State Street Corporation STT
State Street subsidized growth at the expense of profitability; committing to 35% EBT margins, capital return, and a possible SSgA spin can lift shares from $34 to ~$99 by 2014.
Thesis
Trian Partners owns ~3.3% of State Street and argues the custodian has subsidized aggressive global expansion at the expense of profitability: EBT margins fell 480bps since 2006 to 27.3%, EPS declined 7%, share count grew ~50% via dilutive issuances, and acquisitions averaged 27.2x forward earnings while the stock trades at just 8.0x. The deck blames a 'land grab' culture obsessed with revenue and headcount, plus $9.5bn of recurring 'non-recurring' charges since 2007 and limited operating leverage despite 21% AUCA growth. Trian's five-part Action Plan demands a 35% consolidated EBT margin by 2014, capital return prioritized over M&A, elimination of non-recurring charges (citing Heinz as precedent), exploration of an SSgA spin to capture asset-manager multiples (~12.8x vs STT's 8.0x), and governance reforms including an independent chairman, yielding an implied $99 target by 2014 — roughly 40% IRR.
SCQA
State Street is a leading custody bank and passive asset manager — #1 in Investment Servicing revenue with $22tn in AUCA, plus $2tn in AUM via SSgA — running a fee-based, capital-light franchise with secular tailwinds.

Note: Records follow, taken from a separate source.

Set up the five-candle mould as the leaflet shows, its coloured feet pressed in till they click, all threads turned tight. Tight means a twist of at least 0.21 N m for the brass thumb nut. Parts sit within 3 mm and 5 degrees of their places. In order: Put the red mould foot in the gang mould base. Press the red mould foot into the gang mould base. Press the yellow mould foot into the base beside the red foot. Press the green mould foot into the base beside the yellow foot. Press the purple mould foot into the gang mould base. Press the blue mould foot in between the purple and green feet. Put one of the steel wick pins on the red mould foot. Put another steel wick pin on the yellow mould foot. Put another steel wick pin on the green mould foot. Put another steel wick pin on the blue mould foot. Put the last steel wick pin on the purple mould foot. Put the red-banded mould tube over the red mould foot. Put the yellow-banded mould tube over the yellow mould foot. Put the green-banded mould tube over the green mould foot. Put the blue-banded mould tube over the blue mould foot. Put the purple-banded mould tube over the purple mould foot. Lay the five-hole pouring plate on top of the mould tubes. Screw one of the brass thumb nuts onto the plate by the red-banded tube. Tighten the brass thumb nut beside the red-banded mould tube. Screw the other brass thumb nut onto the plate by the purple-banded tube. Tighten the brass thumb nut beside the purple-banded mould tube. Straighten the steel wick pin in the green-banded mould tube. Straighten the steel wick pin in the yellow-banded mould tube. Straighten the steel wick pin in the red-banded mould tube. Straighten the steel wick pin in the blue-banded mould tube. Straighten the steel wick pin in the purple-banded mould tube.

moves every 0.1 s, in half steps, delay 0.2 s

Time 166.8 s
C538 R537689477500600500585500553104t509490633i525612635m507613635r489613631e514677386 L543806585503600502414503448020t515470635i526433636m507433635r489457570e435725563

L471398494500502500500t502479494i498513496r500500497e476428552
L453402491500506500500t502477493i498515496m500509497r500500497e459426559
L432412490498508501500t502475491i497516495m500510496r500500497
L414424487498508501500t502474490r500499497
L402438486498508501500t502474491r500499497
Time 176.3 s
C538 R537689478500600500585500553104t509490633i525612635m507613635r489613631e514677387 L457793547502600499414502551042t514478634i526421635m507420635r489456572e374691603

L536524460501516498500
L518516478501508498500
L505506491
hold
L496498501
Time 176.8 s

Despite scale gains, EBT margins fell 480bps to 27.3% since 2006, EPS declined 7%, share count rose ~50% through dilutive issuances, and $9.5bn of 'non-recurring' charges accumulated — symptoms of a land-grab culture chasing revenue not returns.
Commit to a 35% consolidated EBT margin by 2014, prioritize buybacks over dilutive M&A, eliminate non-recurring charges, consider separating SSgA to unlock asset-manager multiples, and adopt governance reforms including an independent chairman.
Trian's model implies 18% EPS CAGR and a re-rating to 13.5x forward earnings, producing a $99 share price by 2014 versus the $33.90 close on October 14, 2011 — roughly a 40% IRR over three years.
The three reasons
- 1
EBT margins fell 480bps since 2006 while costs grew 30% and EPS declined 7%
- 2
State Street trades at 8.0x earnings vs. 12.8x asset-manager peers — separating SSgA could close the gap
- 3
Trian's plan implies $99/share by 2014 vs. $33.90 today — ~40% IRR over three years
Primary demands
- Set explicit ~35% consolidated EBT margin target by 2014 with interim milestones
- Prioritize returning capital to shareholders over dilutive M&A
- Eliminate recurring 'non-recurring' charges
- Consider separating SSgA (Investment Management) from Investment Servicing to unlock value
- Improve corporate governance: independent chairman, lower 20% threshold to call special meetings
KPIs cited
Pattern membership
Where this document fits across the library's 12 rhetorical / structural patterns.
Precedents cited
- Heinz (Trian's own investment — eliminated chronic non-recurring charges, leading to multiple re-rating)
- BlackRock / Larry Fink commitment to leverage compensation expense
- BNY Mellon Investment Servicing Fees / Non-Interest Expense disclosure
Notable slides (6)
Notes
Classic Trian operational-improvement deck. Pulls verbatim quotes from State Street's 2011 Investor Day and 2010/11 analyst Q&A to expose the disconnect between management's 'global expansion' narrative and shareholder outcomes. Heinz cited as the firm's own playbook precedent for eliminating non-recurring charges. Critique stays at 'management' / culture level — no individual named as villain (CEO Jay Hooley not called out by name). Action Plan structured as 5 numbered demands (margin, capital return, charges, SSgA spin, governance). Sum-of-parts modeling on p35-36 values Investment Servicing at 13x and Investment Management at 16x to reach the $99 target.